Febri menghela napas pelan sembari mengusap rahangnya yang semakin lebam.

"Gua ikhlas nolong Geby, dan harusnya Revan iklhas juga dong adeknya buat gua, nggak usah ikut campur kayak gini!"

"Dia bakal ikhlas kalau lo perlakuin Vani baik-baik, Begok! Kalau lo siksa kayak gini, gua pun nggak iklhas. Mana cantik lagi, dia itu udah jadi incaran gua pas di Bandung, tapi lo keburu ngelaim dia jadi punya lo, gua suka dan sayang sama dia."

Alex langsung menatap Daniel horor sementara Revan tak tahu harus berekspresi seperti apa.

Kedua tangan Febri mengepal kuat mendengar pengakuan sahabatnya itu.

"Nyari mati nih, bocah," batin Alex.

"Cabut omongan lo, atau gua bunuh lo Daniel?!" Febri mencengkram kerah baju Daniel kuat, menatap laki-laki itu tajam. "Nggak ada yang boleh sayang sama Vani kecuali gua sama keluarganya!"

Daniel menyentakan tangan Febri. "Kalau lo sayang ngapain lo siksa, Begok?!" Kesal dan marah Daniel rasakan, cinta kok main pisau. Cinta apa itu?! Ingin ia menghancurkan wajah tampan Febri, tapi sayang, ia masih sangat menyayangi nyawanya.

"Itu bukan urusan lo! Gua bilang cabut omongan lo, atau gua cabut nyawa lo?!"

Baik Daniel maupun Alex meneguk ludahnya dengan kasar saat Febri mengeluarkan sebuah pistol dari balik sakunya. Sementara Revan tak tahu harus bereaksi seperti apa? Kenapa dirinya tak dianggap di sini?! Ia kan pengen baku hantam! Woy! Ia ada di sini! Tolong ajak dirinya baku hantam! Bukan jadi penonton keributan! Sialan, sialan sialan!

"BERCANDA, FEB!" Daniel sontak berteriak kala pistol itu sudah menempel di dahinya, rasanya seperti terbang melayang ke langit ke tujuh tapi ditolak malaikat karena tak membawa kunci. Jantungnya, deg-deg ser.

Febri tidak main-main dengan ucapannya. Tidak ada tanda-tanda laki-laki itu akan mengampuni Daniel, membuat Daniel mati-matian mengumpatu mulutnya yang tak bisa diajak kerja sama, kok, bisa ia salah ngomong tadi!
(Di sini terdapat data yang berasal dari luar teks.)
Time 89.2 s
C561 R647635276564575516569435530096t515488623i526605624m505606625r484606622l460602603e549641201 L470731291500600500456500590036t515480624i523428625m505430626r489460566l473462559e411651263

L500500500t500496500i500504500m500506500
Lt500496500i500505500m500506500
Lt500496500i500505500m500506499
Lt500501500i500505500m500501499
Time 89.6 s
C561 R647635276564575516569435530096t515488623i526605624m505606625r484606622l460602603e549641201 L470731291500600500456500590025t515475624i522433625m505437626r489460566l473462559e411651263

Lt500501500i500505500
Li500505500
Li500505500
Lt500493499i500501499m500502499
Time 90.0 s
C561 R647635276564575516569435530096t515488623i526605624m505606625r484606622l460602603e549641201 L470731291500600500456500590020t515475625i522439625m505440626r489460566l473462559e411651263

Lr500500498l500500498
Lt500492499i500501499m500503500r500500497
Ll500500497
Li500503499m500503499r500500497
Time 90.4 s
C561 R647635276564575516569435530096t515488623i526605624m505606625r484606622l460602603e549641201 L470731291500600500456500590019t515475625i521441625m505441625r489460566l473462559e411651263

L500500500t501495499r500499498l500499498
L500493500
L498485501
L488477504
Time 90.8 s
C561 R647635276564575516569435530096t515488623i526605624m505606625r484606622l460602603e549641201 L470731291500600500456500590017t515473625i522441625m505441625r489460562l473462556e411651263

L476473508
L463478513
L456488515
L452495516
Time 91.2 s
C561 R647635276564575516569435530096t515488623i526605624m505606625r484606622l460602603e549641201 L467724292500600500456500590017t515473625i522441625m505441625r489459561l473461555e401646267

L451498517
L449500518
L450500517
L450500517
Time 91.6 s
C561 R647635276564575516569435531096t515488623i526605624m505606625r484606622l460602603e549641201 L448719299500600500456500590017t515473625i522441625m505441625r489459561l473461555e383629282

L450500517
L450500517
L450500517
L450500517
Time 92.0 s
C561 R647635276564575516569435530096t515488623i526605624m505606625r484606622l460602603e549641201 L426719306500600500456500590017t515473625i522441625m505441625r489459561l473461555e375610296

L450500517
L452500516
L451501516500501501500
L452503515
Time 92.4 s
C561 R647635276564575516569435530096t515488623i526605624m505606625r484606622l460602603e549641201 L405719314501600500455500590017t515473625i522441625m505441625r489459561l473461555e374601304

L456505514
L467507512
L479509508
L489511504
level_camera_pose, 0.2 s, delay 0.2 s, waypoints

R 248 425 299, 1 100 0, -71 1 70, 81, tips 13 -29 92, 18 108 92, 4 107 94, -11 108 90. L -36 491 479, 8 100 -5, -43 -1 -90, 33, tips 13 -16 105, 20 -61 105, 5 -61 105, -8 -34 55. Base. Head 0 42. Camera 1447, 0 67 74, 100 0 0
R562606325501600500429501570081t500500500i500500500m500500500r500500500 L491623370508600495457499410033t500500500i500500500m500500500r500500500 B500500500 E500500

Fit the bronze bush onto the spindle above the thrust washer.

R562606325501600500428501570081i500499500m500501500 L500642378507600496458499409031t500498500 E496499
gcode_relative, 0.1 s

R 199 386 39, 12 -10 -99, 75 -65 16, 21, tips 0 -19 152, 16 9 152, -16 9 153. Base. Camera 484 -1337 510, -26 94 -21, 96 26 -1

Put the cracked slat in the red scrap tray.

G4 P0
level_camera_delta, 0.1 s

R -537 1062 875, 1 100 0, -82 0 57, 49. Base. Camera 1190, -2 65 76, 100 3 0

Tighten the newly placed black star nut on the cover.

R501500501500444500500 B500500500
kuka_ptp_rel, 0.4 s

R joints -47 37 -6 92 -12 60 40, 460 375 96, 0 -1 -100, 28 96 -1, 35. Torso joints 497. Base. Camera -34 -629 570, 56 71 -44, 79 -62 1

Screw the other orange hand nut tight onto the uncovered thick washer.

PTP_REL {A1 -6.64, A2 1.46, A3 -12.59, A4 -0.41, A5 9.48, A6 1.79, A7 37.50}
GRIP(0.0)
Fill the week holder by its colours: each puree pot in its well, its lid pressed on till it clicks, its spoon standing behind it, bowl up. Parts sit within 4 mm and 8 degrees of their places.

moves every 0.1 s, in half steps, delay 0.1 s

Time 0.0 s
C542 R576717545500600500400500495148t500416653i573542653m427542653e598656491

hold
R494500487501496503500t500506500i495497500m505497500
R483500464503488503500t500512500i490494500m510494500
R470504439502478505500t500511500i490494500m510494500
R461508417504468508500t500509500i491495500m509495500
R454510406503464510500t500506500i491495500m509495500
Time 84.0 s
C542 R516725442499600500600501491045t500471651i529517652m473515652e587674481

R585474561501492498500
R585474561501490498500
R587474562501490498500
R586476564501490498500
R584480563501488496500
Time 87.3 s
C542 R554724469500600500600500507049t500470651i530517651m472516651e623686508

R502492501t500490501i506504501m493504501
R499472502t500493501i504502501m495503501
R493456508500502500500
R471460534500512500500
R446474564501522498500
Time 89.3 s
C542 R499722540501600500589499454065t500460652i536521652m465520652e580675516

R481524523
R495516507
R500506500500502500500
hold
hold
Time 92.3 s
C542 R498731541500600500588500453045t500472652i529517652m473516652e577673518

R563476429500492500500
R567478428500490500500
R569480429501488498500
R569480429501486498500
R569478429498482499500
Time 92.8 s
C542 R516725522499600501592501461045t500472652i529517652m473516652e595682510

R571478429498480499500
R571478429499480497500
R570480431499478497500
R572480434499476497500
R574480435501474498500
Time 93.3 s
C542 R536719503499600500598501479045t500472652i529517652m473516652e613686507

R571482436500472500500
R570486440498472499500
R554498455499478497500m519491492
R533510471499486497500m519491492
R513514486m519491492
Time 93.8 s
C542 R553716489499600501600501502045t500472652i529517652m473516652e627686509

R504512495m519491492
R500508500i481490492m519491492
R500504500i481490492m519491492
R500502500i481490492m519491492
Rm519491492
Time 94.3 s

Akh! Mulut yang begitu menyebalkan!

"PLEASE, FEB! JANGAN BAPERAN JADI ORANG! LO TAU SENDIRI, GUA ORANGNYA BAIK, NGGAK SUKA REBUT PUNYA ORANG, NGGAK SUKA NGINTIP ORANG MANDI KAYAK ALEX, NGGAK SUKA HUTANG DI KANTIN, NGGAK SUKA BUNUH KAYAK ELO, EH, KOK SALAH NGOMONG LAGI SIH?! MAKSUD GUA, SUKA BUNUH KEBERANIAN ORANG MAKSUTNYA. AMPUN FEB!" Daniel semakin berteriak histeris kala Febri menarik pelatuk pistolnya membuat Febri tertawa pelan.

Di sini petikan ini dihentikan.